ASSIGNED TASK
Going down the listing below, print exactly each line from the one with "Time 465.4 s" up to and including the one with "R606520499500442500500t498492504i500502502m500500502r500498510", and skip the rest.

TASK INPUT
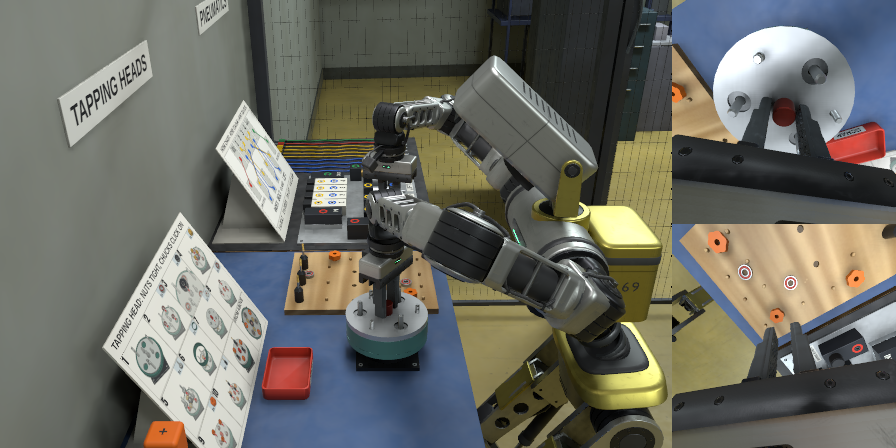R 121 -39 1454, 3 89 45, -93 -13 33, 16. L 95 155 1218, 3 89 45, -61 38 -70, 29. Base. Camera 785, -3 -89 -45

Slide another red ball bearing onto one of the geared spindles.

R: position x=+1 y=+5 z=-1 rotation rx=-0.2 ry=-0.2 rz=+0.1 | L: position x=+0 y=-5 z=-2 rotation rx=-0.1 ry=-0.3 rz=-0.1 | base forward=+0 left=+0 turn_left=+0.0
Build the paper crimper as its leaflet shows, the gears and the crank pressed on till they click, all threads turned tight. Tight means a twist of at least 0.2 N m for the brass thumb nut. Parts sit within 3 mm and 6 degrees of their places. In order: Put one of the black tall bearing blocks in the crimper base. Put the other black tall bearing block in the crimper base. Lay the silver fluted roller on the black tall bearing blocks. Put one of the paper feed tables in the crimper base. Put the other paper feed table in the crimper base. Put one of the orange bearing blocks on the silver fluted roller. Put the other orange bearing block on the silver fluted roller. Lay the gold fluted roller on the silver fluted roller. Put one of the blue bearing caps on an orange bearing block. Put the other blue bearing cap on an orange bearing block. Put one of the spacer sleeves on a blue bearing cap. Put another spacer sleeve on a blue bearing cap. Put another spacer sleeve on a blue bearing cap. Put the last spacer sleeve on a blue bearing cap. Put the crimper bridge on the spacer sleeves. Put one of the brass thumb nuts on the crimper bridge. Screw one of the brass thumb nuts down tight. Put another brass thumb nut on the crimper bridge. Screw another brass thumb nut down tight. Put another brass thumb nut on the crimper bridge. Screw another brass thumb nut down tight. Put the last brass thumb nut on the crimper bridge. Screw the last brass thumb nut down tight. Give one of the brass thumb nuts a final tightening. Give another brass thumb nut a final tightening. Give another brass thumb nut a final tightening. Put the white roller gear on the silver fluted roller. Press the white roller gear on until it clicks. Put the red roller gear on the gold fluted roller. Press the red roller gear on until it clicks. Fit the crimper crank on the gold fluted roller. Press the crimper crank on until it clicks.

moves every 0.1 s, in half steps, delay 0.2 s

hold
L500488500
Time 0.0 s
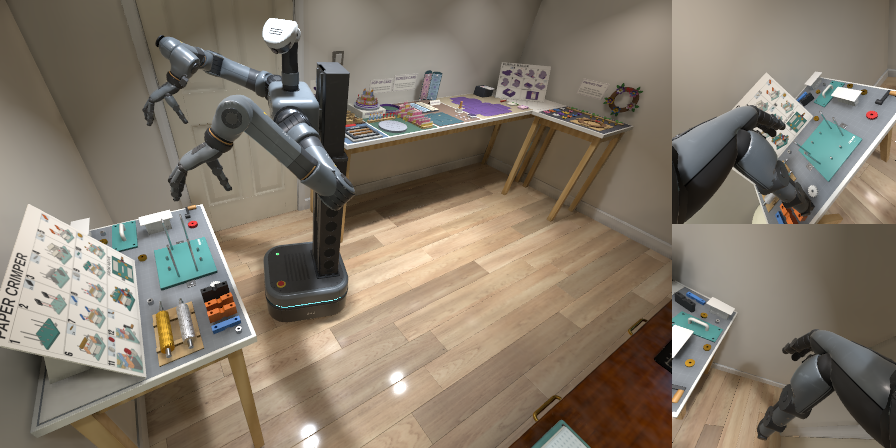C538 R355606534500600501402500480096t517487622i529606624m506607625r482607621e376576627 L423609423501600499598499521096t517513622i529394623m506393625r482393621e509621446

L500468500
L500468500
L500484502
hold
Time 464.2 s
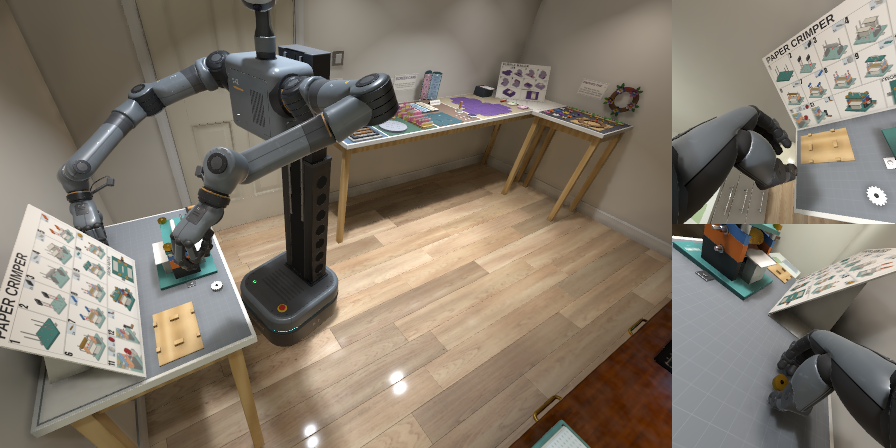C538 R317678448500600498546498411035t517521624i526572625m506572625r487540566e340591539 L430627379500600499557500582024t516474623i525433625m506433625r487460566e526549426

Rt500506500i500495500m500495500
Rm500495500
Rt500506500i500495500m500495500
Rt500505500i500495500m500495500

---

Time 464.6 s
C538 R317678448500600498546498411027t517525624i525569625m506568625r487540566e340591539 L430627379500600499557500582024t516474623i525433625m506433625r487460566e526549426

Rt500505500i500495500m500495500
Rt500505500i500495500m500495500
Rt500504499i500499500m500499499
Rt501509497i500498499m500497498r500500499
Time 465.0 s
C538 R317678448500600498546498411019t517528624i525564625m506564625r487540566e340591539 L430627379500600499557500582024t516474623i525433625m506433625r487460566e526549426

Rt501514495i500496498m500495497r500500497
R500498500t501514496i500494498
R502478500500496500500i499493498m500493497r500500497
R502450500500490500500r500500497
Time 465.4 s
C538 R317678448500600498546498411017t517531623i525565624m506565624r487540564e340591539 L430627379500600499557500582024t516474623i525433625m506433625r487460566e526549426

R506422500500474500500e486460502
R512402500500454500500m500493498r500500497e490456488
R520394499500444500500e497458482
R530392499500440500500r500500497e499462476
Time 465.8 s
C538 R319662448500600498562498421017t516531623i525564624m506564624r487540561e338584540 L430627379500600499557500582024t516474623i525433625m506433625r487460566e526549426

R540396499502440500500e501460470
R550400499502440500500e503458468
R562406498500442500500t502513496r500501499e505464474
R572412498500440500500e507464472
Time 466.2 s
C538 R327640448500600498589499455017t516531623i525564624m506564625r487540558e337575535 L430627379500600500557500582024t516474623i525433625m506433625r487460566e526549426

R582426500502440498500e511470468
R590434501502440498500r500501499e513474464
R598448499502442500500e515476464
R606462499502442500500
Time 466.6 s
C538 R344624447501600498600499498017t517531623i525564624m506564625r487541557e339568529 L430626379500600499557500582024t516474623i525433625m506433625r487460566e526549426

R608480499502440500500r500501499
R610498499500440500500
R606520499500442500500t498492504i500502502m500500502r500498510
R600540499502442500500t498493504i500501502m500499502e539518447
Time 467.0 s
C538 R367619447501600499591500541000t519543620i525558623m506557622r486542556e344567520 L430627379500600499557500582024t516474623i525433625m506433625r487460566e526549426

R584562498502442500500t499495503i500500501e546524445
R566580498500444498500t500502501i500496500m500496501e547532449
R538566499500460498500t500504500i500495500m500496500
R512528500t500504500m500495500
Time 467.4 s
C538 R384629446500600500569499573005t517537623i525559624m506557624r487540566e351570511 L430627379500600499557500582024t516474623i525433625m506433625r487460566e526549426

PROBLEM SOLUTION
Time 465.4 s
C538 R317678448500600498546498411017t517531623i525565624m506565624r487540564e340591539 L430627379500600499557500582024t516474623i525433625m506433625r487460566e526549426

R506422500500474500500e486460502
R512402500500454500500m500493498r500500497e490456488
R520394499500444500500e497458482
R530392499500440500500r500500497e499462476
Time 465.8 s
C538 R319662448500600498562498421017t516531623i525564624m506564624r487540561e338584540 L430627379500600499557500582024t516474623i525433625m506433625r487460566e526549426

R540396499502440500500e501460470
R550400499502440500500e503458468
R562406498500442500500t502513496r500501499e505464474
R572412498500440500500e507464472
Time 466.2 s
C538 R327640448500600498589499455017t516531623i525564624m506564625r487540558e337575535 L430627379500600500557500582024t516474623i525433625m506433625r487460566e526549426

R582426500502440498500e511470468
R590434501502440498500r500501499e513474464
R598448499502442500500e515476464
R606462499502442500500
Time 466.6 s
C538 R344624447501600498600499498017t517531623i525564624m506564625r487541557e339568529 L430626379500600499557500582024t516474623i525433625m506433625r487460566e526549426

R608480499502440500500r500501499
R610498499500440500500
R606520499500442500500t498492504i500502502m500500502r500498510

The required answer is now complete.